著者
大田 博樹
出版者
神奈川大学
雑誌
国際経営論集 (ISSN:09157611)
巻号頁・発行日
vol.36, pp.79-89, 2008-10

本稿では、CSR報告書の保証の現状について調査するとともに、今後の課題について考察することを目的としている。まず、CSR報告書における保証を「自主審査」と「第三者意見」、「第三者審査」に分け、それぞれの特徴について整理した。そして、環境配慮促進法により特定事業者に指定されている独立行政法人の環境報告書の内容と保証の有無について考察した。また、一般企業のCSR報告書では、環境省と財団法人地球・人間環境フォーラムが主催する「環境コミュニケーション大賞」を受賞した報告書の保証の有無と内容について検討した。以上の調査から、CSR報告書における保証システムは報告書の内容の信頼性を高めるレベルには達していないことが明らかとなった。その背景には、まず、報告書の内容が広範に渡っている事が挙げられる。
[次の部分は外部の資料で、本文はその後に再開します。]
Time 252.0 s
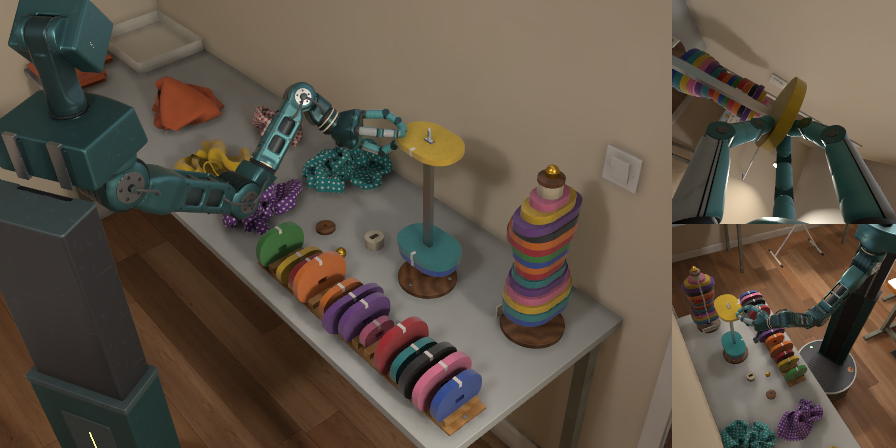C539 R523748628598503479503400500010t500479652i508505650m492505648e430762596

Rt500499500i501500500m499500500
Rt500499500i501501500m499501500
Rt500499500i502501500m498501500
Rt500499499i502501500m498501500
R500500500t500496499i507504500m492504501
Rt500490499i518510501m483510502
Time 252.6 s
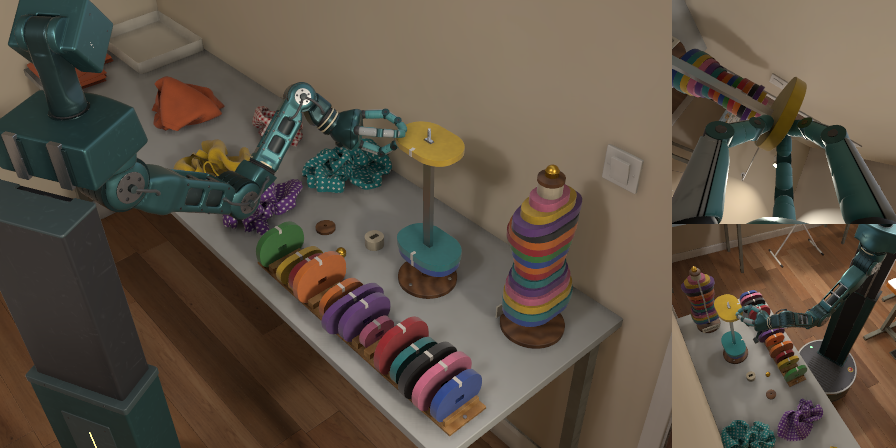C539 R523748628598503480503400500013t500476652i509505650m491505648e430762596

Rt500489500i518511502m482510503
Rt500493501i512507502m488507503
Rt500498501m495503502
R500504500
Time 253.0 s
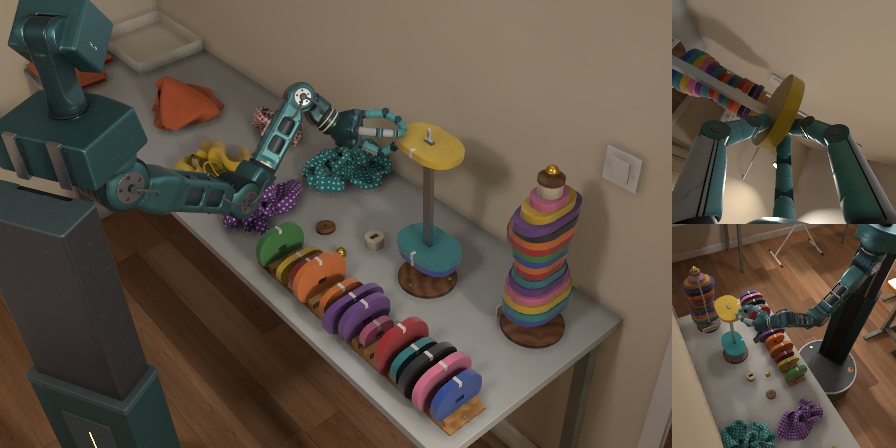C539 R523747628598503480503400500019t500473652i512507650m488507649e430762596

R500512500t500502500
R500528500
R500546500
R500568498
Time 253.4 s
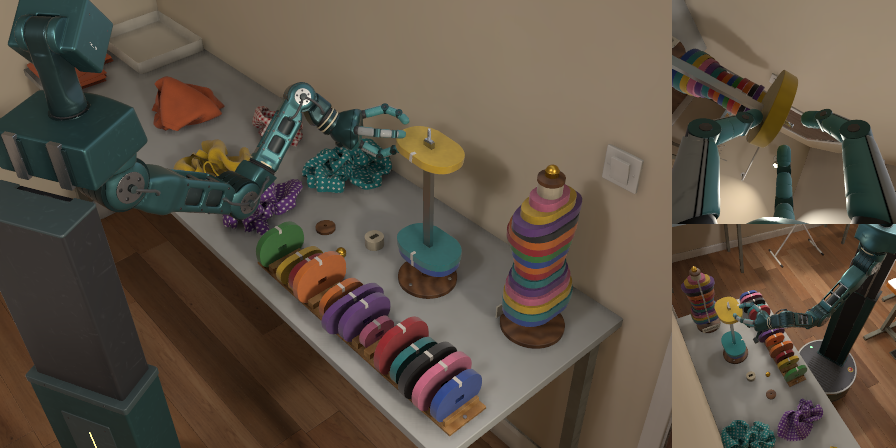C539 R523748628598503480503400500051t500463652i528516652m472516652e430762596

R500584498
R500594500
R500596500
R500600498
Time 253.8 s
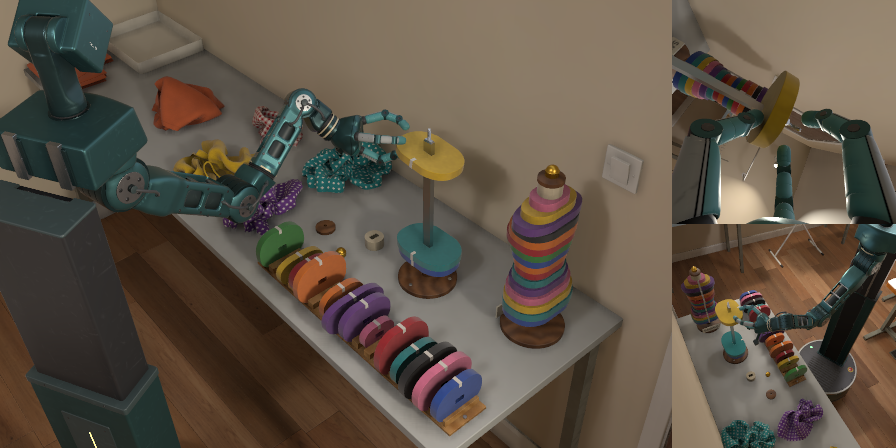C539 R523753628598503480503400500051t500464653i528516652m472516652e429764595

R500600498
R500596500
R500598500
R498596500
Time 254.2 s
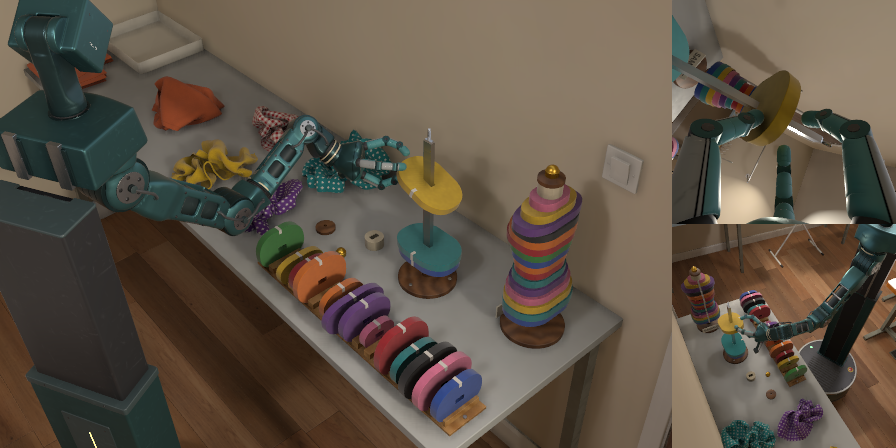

そのため、CSR報告書に対して保証を行う場合には、広範囲な知識が要求されることとなり、報告書全体の保証が難しくなっていると言える。第二に、保証を行うための社会的なシステムが整備されていないことも指摘できる。特に、実務では利害関係者と報告書作成組織、保証付与人との間で合意された基準が必要になるため、今後の議論が必要になると思われる。そして、第三に情報利用者側が求める「保証」と保証付与者の「保証」には少なからずギャップが存在している点が指摘できる。第四には、保証水準の曖昧さがある。CSR報告書の保証について明確な判断基準がないという問題がある。CSR報告書の信頼性を高めるためには、まず統一された報告書を作成することが重要で、その後、第三者意見と第三者審査の違いを理解し、それぞれの強みを生かした保証業務を行っていくことで、保証システムが有効に機能すると考えられる。